By Antonis Stroggylakis/ info@eurohoops.net
Kevin Durant reacted to an opinion about why Nikola Jokic and Luka Doncic have been dominating the NBA by stating that these two are “anomalies” that shouldn’t be used as examples of what a European basketball product usually looks like.
“How many overseas guys have come over here and had to go back because they couldn’t survive? Using Luka Doncic and Nikola Jokic who are anomalies seems like an agenda push,” Durant wrote under an Instagram post with quotes that Ekam Nagra made on the Ball Don’t Stop podcast while discussing Jokic, Doncic and European basketball.
This is what Nagra said and caused Durant’s comment: “The reason guys like Nikola Jokic and Luka Doncic took the league by storm is because of the European development system. The emphasis on skill and learning to play the game the right way. Too many young North American hoopers have been conditioned to chase clout from a young age or get stuck in the showcase schedule and because of that, they come into the league with missing parts in their games. The NBA game is very easy for a lot of the Euro players. Their come-up was different. Got polished, turned pro.”
It’s true that European players are taught the basketball fundamentals from an early age and learn to hone their skills while successfully operating within a team system. Those who get selected to join the senior roster can get their baptism by fire in a competitive major league from 15-16 years old and face experienced veterans or stars in games while having to go to school the next day.

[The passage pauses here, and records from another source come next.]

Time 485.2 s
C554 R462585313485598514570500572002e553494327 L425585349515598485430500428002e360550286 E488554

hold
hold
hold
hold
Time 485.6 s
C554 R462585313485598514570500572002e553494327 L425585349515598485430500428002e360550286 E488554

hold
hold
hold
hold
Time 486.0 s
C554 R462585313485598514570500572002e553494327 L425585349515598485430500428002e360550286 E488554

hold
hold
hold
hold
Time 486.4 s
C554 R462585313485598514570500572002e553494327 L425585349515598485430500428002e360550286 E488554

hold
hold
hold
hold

Still, Durant has a point: The reasons why Jokic is winning back-to-back MVPs and Doncic is performing like one have far more to do with each player’s individual qualities than with the way the European basketball development system works.

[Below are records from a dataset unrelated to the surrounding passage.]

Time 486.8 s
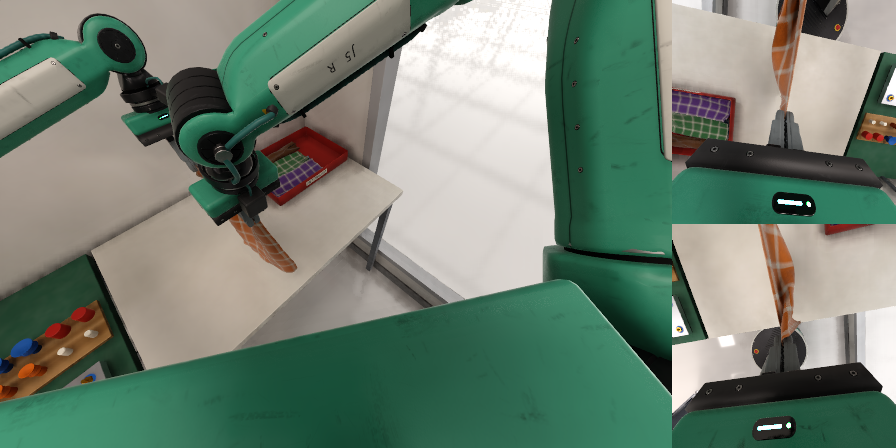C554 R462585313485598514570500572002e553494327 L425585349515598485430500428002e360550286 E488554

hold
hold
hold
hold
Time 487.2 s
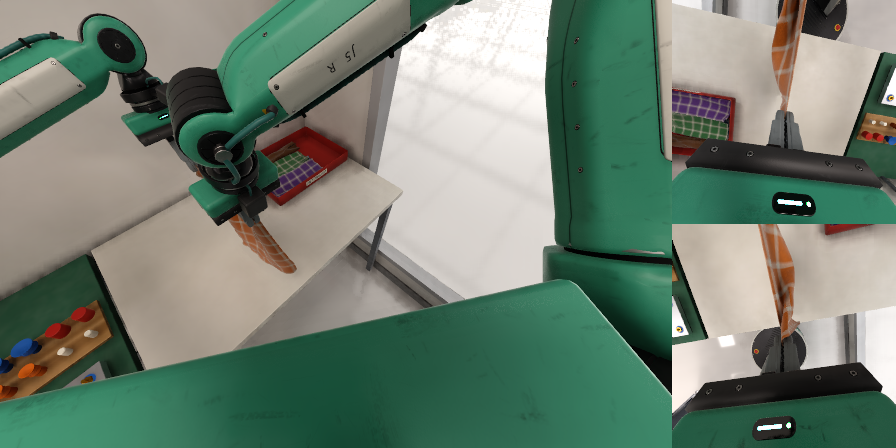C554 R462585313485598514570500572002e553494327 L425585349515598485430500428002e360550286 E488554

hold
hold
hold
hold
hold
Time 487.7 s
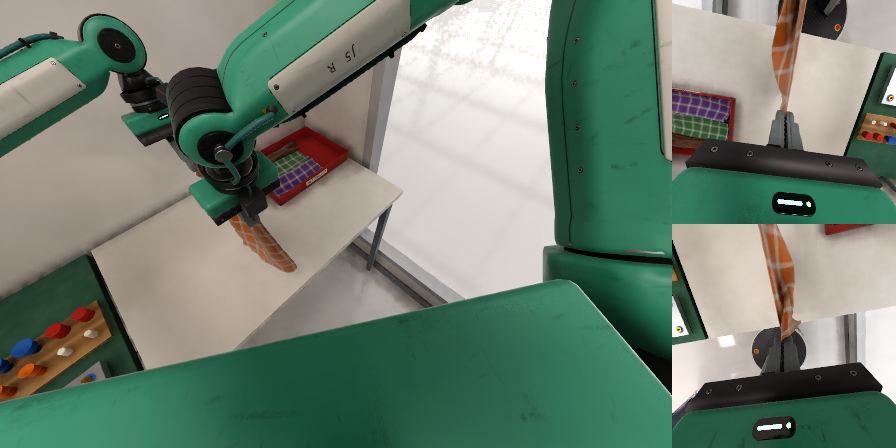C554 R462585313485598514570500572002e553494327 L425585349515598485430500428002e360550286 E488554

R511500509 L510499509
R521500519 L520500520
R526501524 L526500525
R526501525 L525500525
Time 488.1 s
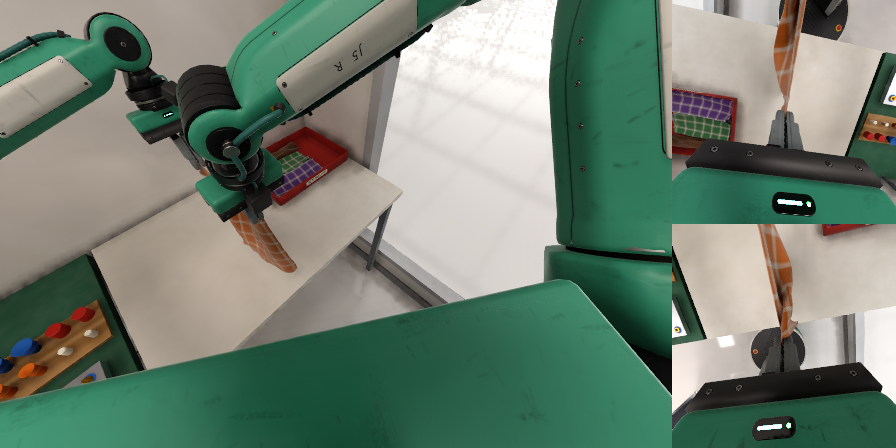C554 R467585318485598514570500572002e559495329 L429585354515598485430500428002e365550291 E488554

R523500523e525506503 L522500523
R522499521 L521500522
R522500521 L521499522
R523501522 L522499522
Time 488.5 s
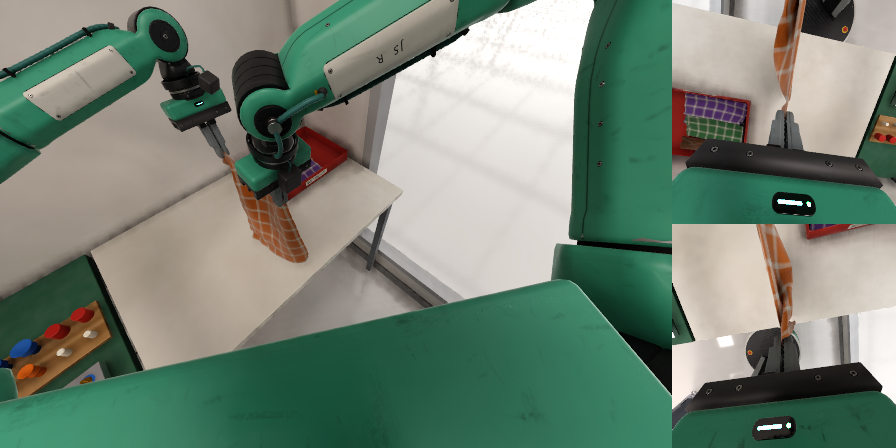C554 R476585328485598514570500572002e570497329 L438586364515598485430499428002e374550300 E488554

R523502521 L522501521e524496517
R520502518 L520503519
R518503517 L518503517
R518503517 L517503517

Doncic is a unique, generational talent who had unprecedented – and likely inimitable – accomplishments as a teenager before he joined the Dallas Mavericks. He was a force to be reckoned with in EuroLeague while he was still underage and by 19, he was leading powerhouse Real Madrid to a EuroLeague championship while winning multiple MVP titles.
A player of 18 or 19 years old with Doncic’s skillset and size who is having such an impact on the top level of EuroLeague definitely seems to be headed straight to NBA stardom. But the Slovenian guard/forward is a one-of-a-kind case in the annals of European basketball.

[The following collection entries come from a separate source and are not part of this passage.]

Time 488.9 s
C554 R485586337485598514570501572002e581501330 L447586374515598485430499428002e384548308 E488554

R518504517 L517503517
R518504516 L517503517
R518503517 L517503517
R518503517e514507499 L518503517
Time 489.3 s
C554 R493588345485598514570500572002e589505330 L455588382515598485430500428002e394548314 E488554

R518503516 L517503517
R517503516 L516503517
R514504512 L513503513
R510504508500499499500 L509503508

On the other hand, Jokic wasn’t that big of a name in Europe in 2014 when the Denver Nuggets picked him with one of the biggest steals in Draft history but he is also a very rare specimen of a player with special characteristics and an extraordinary evolution over the years.
Durant got a strong first-hand taste recently of competitive EuroLeague basketball when he attended Game 4 and Game 5 of the playoffs between Olympiacos Piraeus and AS Monaco, to support his former Brooklyn Nets teammate Mike James.